那也就意味着,三日之后,那个美貌的年轻医女,将会彻底成为他在南药房的禁銮,任他摆布。
想到此处,朱茂欲心大炽,忍不住搓了搓手指,慢慢笑起来。
……
春日的药园天黑得比前些日子更晚一些。
昏暗祠堂里,陆曈跪于草垫之上。在她头顶,高大的神农塑像手持一株灵草,垂首含笑俯视着她。
祠堂石墙高处,一轮弯月透过小窗洒下些银光落在地上,照着里头空荡堂间,显出几分阴冷。
陆曈伸手,揉了揉发僵的膝盖。
白日里朱茂来过之后,她便被人带进了祠堂静心思过。
祠堂湿冷,到了夜里,慈眉善目的塑像在烛影中也变得阴森,年轻姑娘独自一人在此过夜,且不提身子能不能撑得住,难免心中惊悸。
不过,对于常年在乱坟岗走动的陆曈来说,住在哪里并无区别。甚至这里比宿院更好,更安静,安静得让她有足够时间来想清楚接下来要做的事情。

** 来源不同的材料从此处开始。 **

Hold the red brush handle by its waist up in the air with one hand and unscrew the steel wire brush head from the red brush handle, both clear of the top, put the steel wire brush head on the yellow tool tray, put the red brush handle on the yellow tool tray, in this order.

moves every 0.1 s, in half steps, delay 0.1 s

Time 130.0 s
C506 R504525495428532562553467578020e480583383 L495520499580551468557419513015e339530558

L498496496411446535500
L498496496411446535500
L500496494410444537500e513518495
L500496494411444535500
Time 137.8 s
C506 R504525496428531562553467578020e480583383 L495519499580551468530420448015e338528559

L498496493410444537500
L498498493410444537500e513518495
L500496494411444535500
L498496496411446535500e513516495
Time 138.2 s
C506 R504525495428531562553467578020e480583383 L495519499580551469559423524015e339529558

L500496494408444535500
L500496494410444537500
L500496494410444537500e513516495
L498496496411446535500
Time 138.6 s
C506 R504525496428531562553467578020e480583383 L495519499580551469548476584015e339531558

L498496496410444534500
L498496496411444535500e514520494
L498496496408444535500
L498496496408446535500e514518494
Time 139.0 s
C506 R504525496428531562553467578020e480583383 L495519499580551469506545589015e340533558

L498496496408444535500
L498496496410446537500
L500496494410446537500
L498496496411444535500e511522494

桌前烛火忽得晃了一下,一个声音从身后传来:“陆医士!”
陆曈回过身,就见高处的小窗上,隔着栅栏露出一张熟悉的脸,正小声地唤她。
是何秀。
陆曈站起身,朝着窗口走去:“你怎么来了?”
“我来给你送吃的。”何秀隔着栅栏,递给她一个冷馒头,“你一日没吃饭了,这样下去不行,这里太冷,会生病的。”
陆曈接过她手里的馒头,知道这是何秀从自己晚饭里省出来,道了一声“多谢”。
“你别谢我了,”何秀沮丧,“你替我摘了那么多红芳絮,被关进祠堂我一点忙也帮不上。是我没用……”
“只是罚跪三日,不碍事。”
“这不是小事,梅二娘当年也是……”
她倏然住了口,没再说下去,陆曈却霎时明白过来。
想来那位梅二娘刚进南药房时也是如此,被朱茂寻理由关进祠堂杀杀威风,搓折她的心气,到最后才让梅二娘心甘情愿对他俯首称臣。
何秀瞧着陆曈,眼底是浓浓悲哀:“陆医士……”
她像是看着即将陷入泥沼的同伴,焦急痛苦又无能为力,唯有遍遍自责。
陆曈默了一下,道:“阿秀,你帮我带一样东西给梅二娘。”
何秀愣住,“什么?”
陆曈从怀中掏出一张折好的纸笺,隔着栅栏塞到她手中。
“这是……”
何秀一面惴惴,一面将纸笺藏进怀中。
“替我跟梅二娘带句话。”陆曈说完,附耳在何秀耳边,低声几句。
女子听完,面露惊愕:“陆医士为何要这么做?”
陆曈没说话,低头咬了一口馒头。
馒头又冷又硬,咽下去的时候,嗓子也能觉出其中粗粝。南药房的饭食总是如此,银子全进了朱茂腰包,平人医工在此处,过得不如朱茂的一条狗。
可人毕竟不是狗。
过了一会儿,她才看向面前人。
“因为我想离开这里。”
……
宫廷内苑这些琐碎事宜,传到三司时也用不了多少时间。
段小宴得知陆曈被罚跪神农祠时,已是深夜。
卫所里其他人都奉值去了,只有萧逐风在案前翻阅公文。段小宴屋里屋外转了一圈,没见到裴云暎影子,遂问桌前的萧逐风:“云暎哥怎么不在?”
“他出城去了。”萧逐风头也不抬,只问:“怎么?”
踌躇一下,段小宴上前,半个身子趴到桌上,凑近萧逐风压低声音:“我刚路过翰林医官院,听说了一件事,陆大夫,就是仁心医馆坐馆的那位,先前不是去南药房了嘛。也不知在南药房里犯了什么事,被关进神农祠罚跪。”
萧逐风神情一顿,很快回神,“哦”了一声。
他一向寡言,段小宴敲敲桌子,“我们不去帮帮她吗?”
萧逐风抬头,面无表情道:“为何要帮?她是你何人?”
段小宴一噎。
要说从前,段小宴还觉得自己与陆曈称得上朋友。但后来望春山荷包陷害一事,已证明这朋友情分不过是他一厢情愿。按理说,陆曈进宫如何与他无关。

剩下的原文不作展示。